One of the most common methods of measuring anorectal pressure utilizes a closed balloon system. The pressure result obtained with balloon recording is an average of all pressures acting into the balloon; radial asymmetry cannot be detected. However, larger balloons are unphysiologic as the probe itself may cause reflex contractions but the results obtained are more representative of a greater area of the sphincter. It is of tremendous importance to understand that a compliance hysteresis phenomenon exists in the anal canal, wherein both pressure-radial curves (distention/deflation) are not superimposable, and the level of pressure is lower on return, for similar levels of distention due to compliance adaptation processes. Thus, probes with a larger diameter generate greater pressures in the same patient than do smaller balloons.2 Furthermore, more rapid distention records higher pressures. Air is compressible; therefore the use of water for the balloon filling may be more reproducible.3
Air-Filled Balloon Technique (Schuster)
In the 1960s, Schuster4 invented a simple method for measuring anorectal pressure changes. The device consisted of a metal cylinder around which double-molded latex balloons are tied forming two compartments (Fig. 8.1). These balloons were connected with separate catheters through a hole in the cylinder to either inflate air or to record pressure changes, when appropriate. The inner balloon has a doughnut shape when inflated with 7 to 10 ml of air; the outer balloon has a pear-shaped structure. Through the metal cylinder, further balloons (rectal and/or colonic) can be inserted. Thus, rectal pressures can be measured or the rectoanal inhibitory reflex can be elicited.
This device is inserted into the anus and positioned where the inner balloon lies attached to the internal anal sphincter and the pear-shaped balloon to the outer bundle of the external anal sphincter. Thus, theoretically, the pressures of the internal and external sphincter can be independently measured; however, the overlap of these two portions is too wide to allow adequate differentiation. Normally, recording is performed with an aneroid manometer. The advantage is that recording is done from a larger surface reflecting overall pressures of a large area of the sphincters. Furthermore, the technique is simple and cost-effective, and the balloon stays fixed in place, thereby requiring only one operator.
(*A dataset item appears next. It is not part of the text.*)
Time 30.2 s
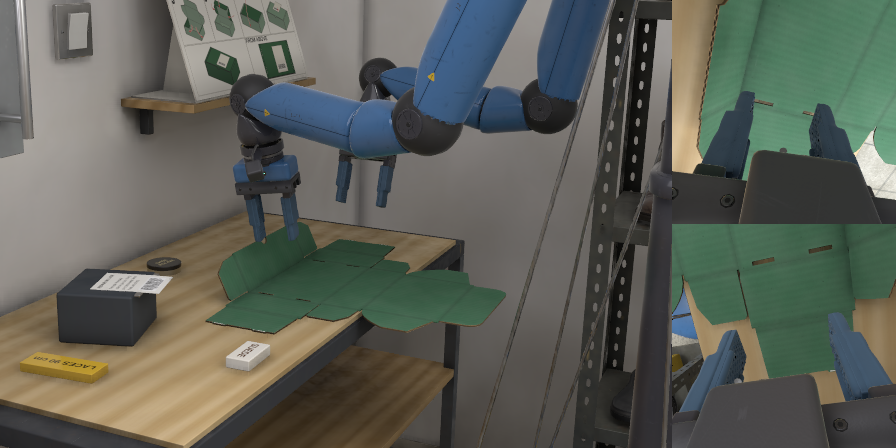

The disadvantage is that larger balloons create more artifacts during recording; therefore, this method is better for evaluating pressure changes than for evaluating actual pressures. Balloons and cylinders are available in three sizes: infant, pediatric, and adult. Although the device is not widely used for diagnostic evaluation, it may have a therapeutic role as a biofeedback catheter.4,5
Another form of measuring anorectal pressures is with small tubes. The advantage of this technique is that only minor changes and irritation of the sphincters by the device itself are obtained.6 Standardization is very important in order to obtain reliable and reproducible results;
a three-balloon system is generally used. While the water-filled microballoons (diameter 5-7mm) are placed in the upper and lower anal canal, the third balloon on top of the catheter is distended by air to elicit the rectoanal inhibitory reflex in the distal rectum (Fig. 8.2).